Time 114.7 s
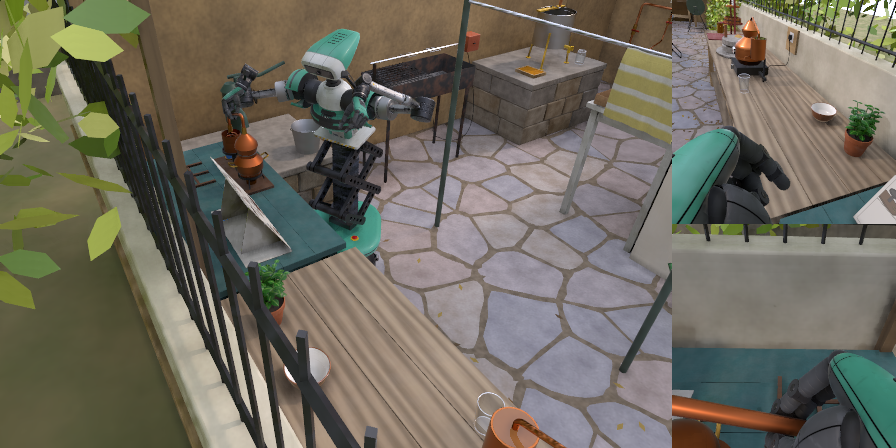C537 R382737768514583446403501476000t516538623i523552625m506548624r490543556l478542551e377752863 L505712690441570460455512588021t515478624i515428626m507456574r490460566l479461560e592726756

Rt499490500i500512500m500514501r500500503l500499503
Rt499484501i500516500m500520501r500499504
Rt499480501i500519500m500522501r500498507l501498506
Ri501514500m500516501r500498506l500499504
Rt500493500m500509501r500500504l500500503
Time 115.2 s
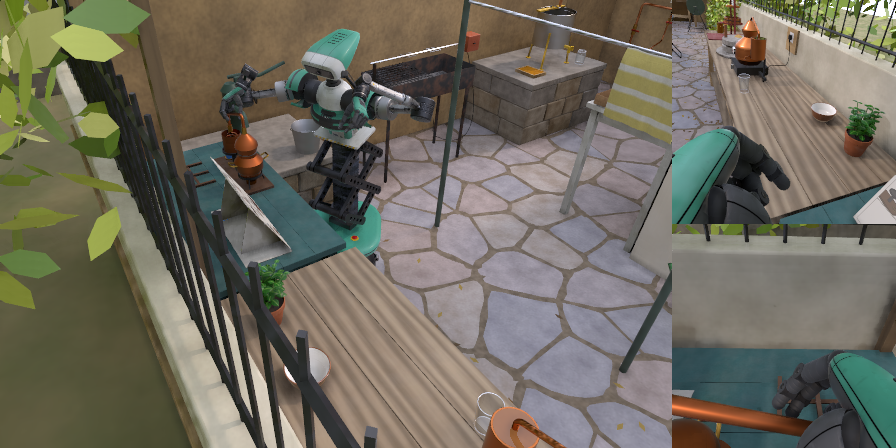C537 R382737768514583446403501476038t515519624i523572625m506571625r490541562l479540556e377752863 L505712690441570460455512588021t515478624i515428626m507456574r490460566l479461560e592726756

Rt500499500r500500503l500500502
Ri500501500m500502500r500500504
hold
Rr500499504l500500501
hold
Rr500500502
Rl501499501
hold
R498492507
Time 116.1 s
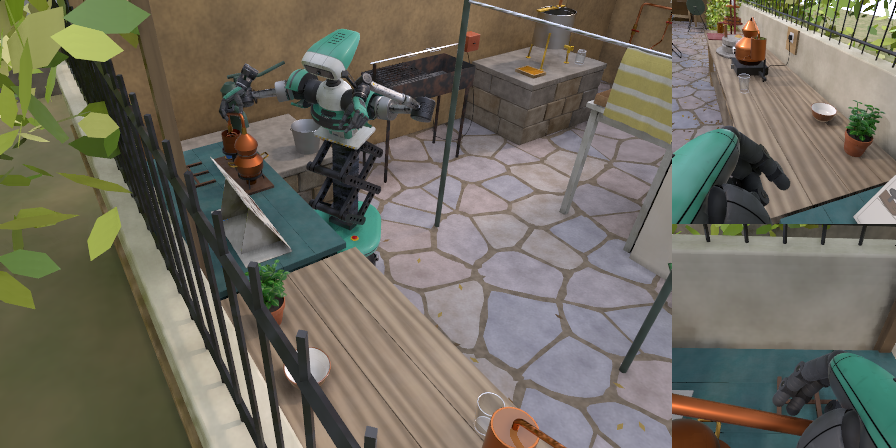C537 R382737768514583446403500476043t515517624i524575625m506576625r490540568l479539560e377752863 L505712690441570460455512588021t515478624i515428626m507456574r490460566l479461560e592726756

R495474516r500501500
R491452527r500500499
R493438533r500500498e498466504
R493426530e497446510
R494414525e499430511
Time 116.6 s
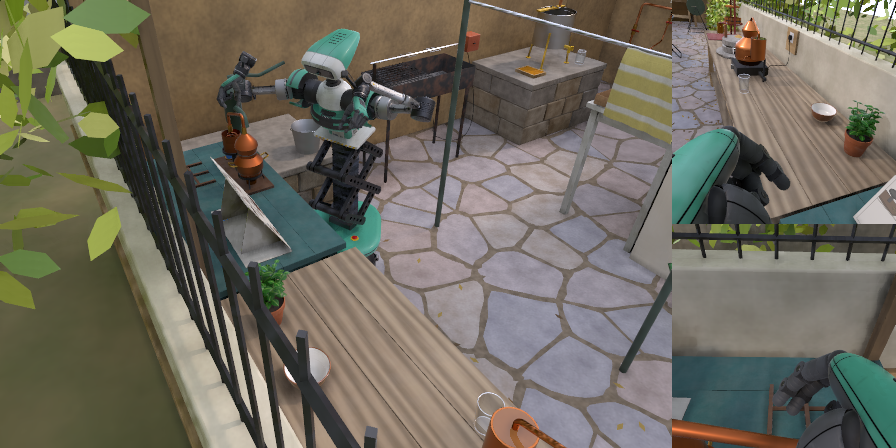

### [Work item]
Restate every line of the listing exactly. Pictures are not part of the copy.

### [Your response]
Time 114.7 s
C537 R382737768514583446403501476000t516538623i523552625m506548624r490543556l478542551e377752863 L505712690441570460455512588021t515478624i515428626m507456574r490460566l479461560e592726756

Rt499490500i500512500m500514501r500500503l500499503
Rt499484501i500516500m500520501r500499504
Rt499480501i500519500m500522501r500498507l501498506
Ri501514500m500516501r500498506l500499504
Rt500493500m500509501r500500504l500500503
Time 115.2 s
C537 R382737768514583446403501476038t515519624i523572625m506571625r490541562l479540556e377752863 L505712690441570460455512588021t515478624i515428626m507456574r490460566l479461560e592726756

Rt500499500r500500503l500500502
Ri500501500m500502500r500500504
hold
Rr500499504l500500501
hold
Rr500500502
Rl501499501
hold
R498492507
Time 116.1 s
C537 R382737768514583446403500476043t515517624i524575625m506576625r490540568l479539560e377752863 L505712690441570460455512588021t515478624i515428626m507456574r490460566l479461560e592726756

R495474516r500501500
R491452527r500500499
R493438533r500500498e498466504
R493426530e497446510
R494414525e499430511
Time 116.6 s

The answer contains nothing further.